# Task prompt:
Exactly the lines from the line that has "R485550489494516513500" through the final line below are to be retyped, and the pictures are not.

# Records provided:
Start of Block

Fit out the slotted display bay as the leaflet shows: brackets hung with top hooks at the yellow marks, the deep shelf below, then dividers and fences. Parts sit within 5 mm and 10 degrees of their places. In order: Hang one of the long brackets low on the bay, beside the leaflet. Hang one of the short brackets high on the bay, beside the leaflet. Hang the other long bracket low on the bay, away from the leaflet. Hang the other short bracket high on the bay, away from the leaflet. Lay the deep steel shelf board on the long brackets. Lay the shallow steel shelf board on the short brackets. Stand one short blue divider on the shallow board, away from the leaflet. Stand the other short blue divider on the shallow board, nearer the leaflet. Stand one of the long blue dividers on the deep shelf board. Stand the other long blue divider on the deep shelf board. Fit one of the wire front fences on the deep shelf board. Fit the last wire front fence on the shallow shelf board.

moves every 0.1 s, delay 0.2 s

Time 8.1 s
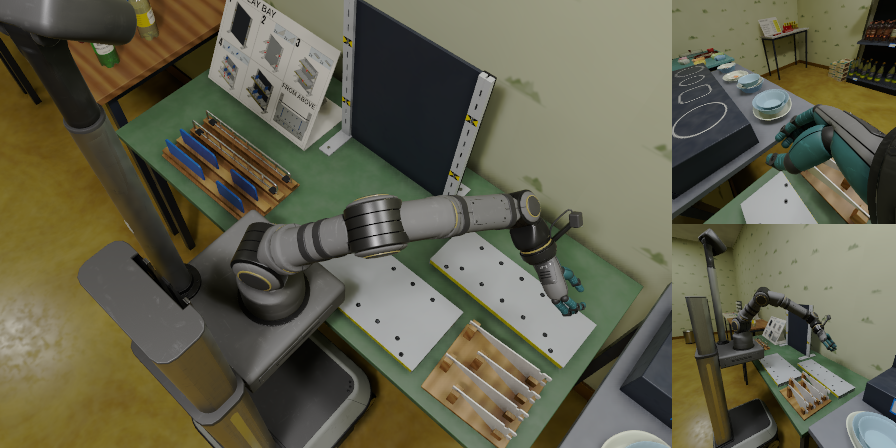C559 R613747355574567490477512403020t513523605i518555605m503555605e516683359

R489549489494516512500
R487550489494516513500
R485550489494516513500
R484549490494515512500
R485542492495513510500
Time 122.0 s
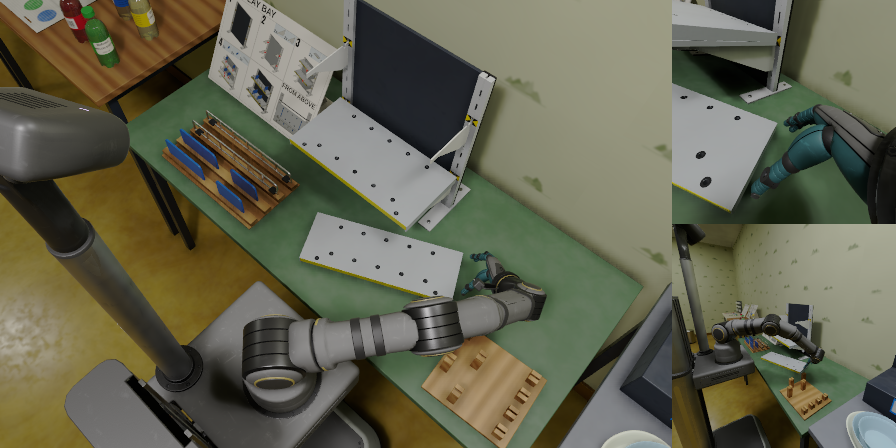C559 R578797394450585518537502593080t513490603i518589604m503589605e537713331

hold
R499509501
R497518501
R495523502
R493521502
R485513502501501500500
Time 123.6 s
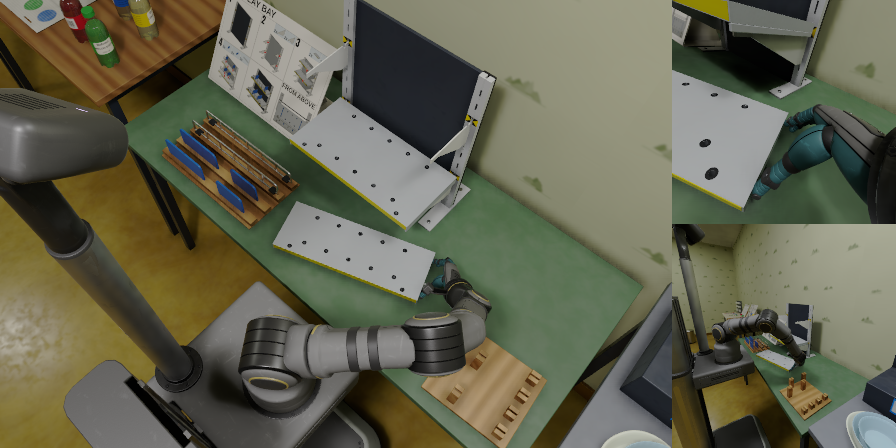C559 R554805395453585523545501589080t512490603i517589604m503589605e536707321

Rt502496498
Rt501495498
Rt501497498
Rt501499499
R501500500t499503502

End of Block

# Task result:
R485550489494516513500
R484549490494515512500
R485542492495513510500
Time 122.0 s
C559 R578797394450585518537502593080t513490603i518589604m503589605e537713331

hold
R499509501
R497518501
R495523502
R493521502
R485513502501501500500
Time 123.6 s
C559 R554805395453585523545501589080t512490603i517589604m503589605e536707321

Rt502496498
Rt501495498
Rt501497498
Rt501499499
R501500500t499503502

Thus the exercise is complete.